Monday, May 12, 2008

Howes Elephant Telescoper (From Dick Flint)


Howes ele telescoper001, originally uploaded by bucklesw1.

Since you've now posted two photos of the long-lived dragon float in
it original configuration, here's a stereo view of one of the two
principal parade wagons that accompanied it on the Howes Great London
show voyage from England for its 1871 US premier. While the show's
other principal parade wagon featured a three-dimensional globe atop a
wagon similar to the later Five Graces bandwagon, I thought I would
send this 1872 view of the magnificent Car of India for the elephant
fanciers on the blog. The wooden elephant would lower by a gear
system into the body of the wagon when this mud show traveled
overland. On the perimeter of the platform upon which the elephant
stands are spring supports for bells that would have clanged as the
wagon moved along in the parade producing what was a clever musical
effect.

A few years back a family living on Starr Ridge in Brewster, NY, where
the show wintered, discovered on their property the uppermost or
herringbone-patterned back support of the howdah. While this view was
recently published as a colorized view in a circus magazine showing
this panel in red, the surviving paint on the Brewster panel shows
green. The elephant top was removed early on but the wagon with its
single, bottom row of oval mirrors and a new skyboard lasted until its
use on Forepaugh-Sells.

Dick Flint
Baltimore

3 comments:

Anonymous said...

Am I correct in assuming that this circus came complete from British Isles to America and if so, Did it return to British Isles? Who owned it? I am confused. We do know that later the title was used on grift shows in America. Where is the connection. I always assumed the "Howes" were brothers here in USA that got into the circus Biz.Who would Seth B. Howe be? Hope someone will clear up my confusion.

Anonymous said...

This wagon toured England with the Howes show in 1870, then appeared in the USA starting in 1871 and is last known to have toured with a Mugivan & Bowers troupe in 1908.

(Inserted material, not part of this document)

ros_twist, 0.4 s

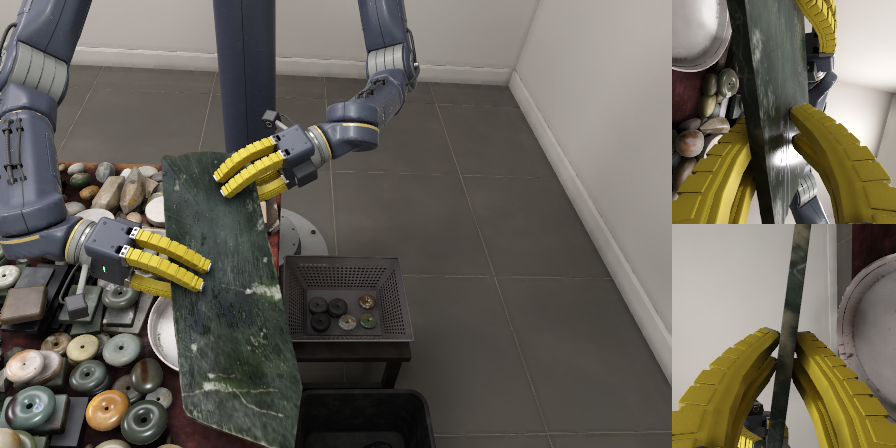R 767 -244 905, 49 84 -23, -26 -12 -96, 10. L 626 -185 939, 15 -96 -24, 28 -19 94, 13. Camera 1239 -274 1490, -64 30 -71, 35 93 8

The discovery of the howdah piece may offer some substantiation for the provenance of two carved images at the John and Mable Ringling Museum of Art. They have been identified as having originated from the companion globe telescoper. The fact that these pieces can be traced to a site other than the Bridgeport winter quarters, where the vehicles were presumably converted from telescoping tableaus to conventional box-body wagons, has caused some concern over their portrayal as circus artifacts in the past.

The colorized version of this photo [of which at least three copies exist] appeared on the cover of "Bandwagon" magazine, Jan-Feb 2007. If you go to the Circus Historical Society website, www.circushistory.org, and go to the "history" button and click on it, the next page opens up a wonderful assortment of reading on the American circus. Numerous capsule biographies for American show people can be found in Slout's "Olympians of the Sawdust Circle." Many items provided there are very rare and not readily obtainable elsewhere, including elsewhere on the web.

Anonymous said...

Johnny, Nathan Howes (1796-1878) was one of the earliest American performers and owners and, in 1826, one of the first to use a tent. His much younger brother Seth B. (1815-1901) followed him and was probably the first person to become a millionaire from his circus and related businesses. Seth toured England and some parts of the European continent from 1856-64 as Howes & Cushing. He married an Englishwomen and returned again in 1870 to start another show that toured England. It was to play the continent the following year but because of war, he brought it to the US for the 1871 season as Howes Great London Circus and Sanger’s European Menagerie (or variations thereof).

Nathan had many children but twins Egbert (1830-1892) and Elbert (1830-1900) were the ones who actively worked for or in partnership with their father and/or uncle Seth at various times, including the several English tours and the 1871-73 tour in the US of Howes Great London. When business partner/investor James E. Kelly’s other investments got consumed by the financial Panic of 1873, the show was sold (but the Howes family prevailed in not having their name used in later years; Sanger was not so lucky). Thereafter, as anonymous nicely wrote, it was “chronically lacking in the owner and leadership department.” The show finally ended up in the hands of printer James Reilly who had supplied all the show’s posters. He, in turn, disposed of it to Cooper & Bailey who had just returned from an Australian and South American coastal tour with a much-dilapidated show. The rest is history, as they say, with one of the Great London elephants giving birth and supposedly being the reason for the merger of Barnum with Cooper & Bailey in 1881.

The famous family were no longer show investors after 1873 but the name began to be appropriated by small and unscrupulous showmen in the 1880s and endured in that situation into the 20th century. And one further comment: several members of the Howes family, who all came from the Somers, NY, area (the “cradle of the American circus”) were in the circus business so the name is often seen. But there was another important family named Howe (without the s) from the same area and active as owners in the menagerie business in the 1830s era. Finally, a Frank J. Howes was in the circus business as an owner in the years around the Civil War but of no relation to the Nathan/Seth clan.

I have two copies of the stereo and neither is colored and I believe the colorization was done only for the magazine cover.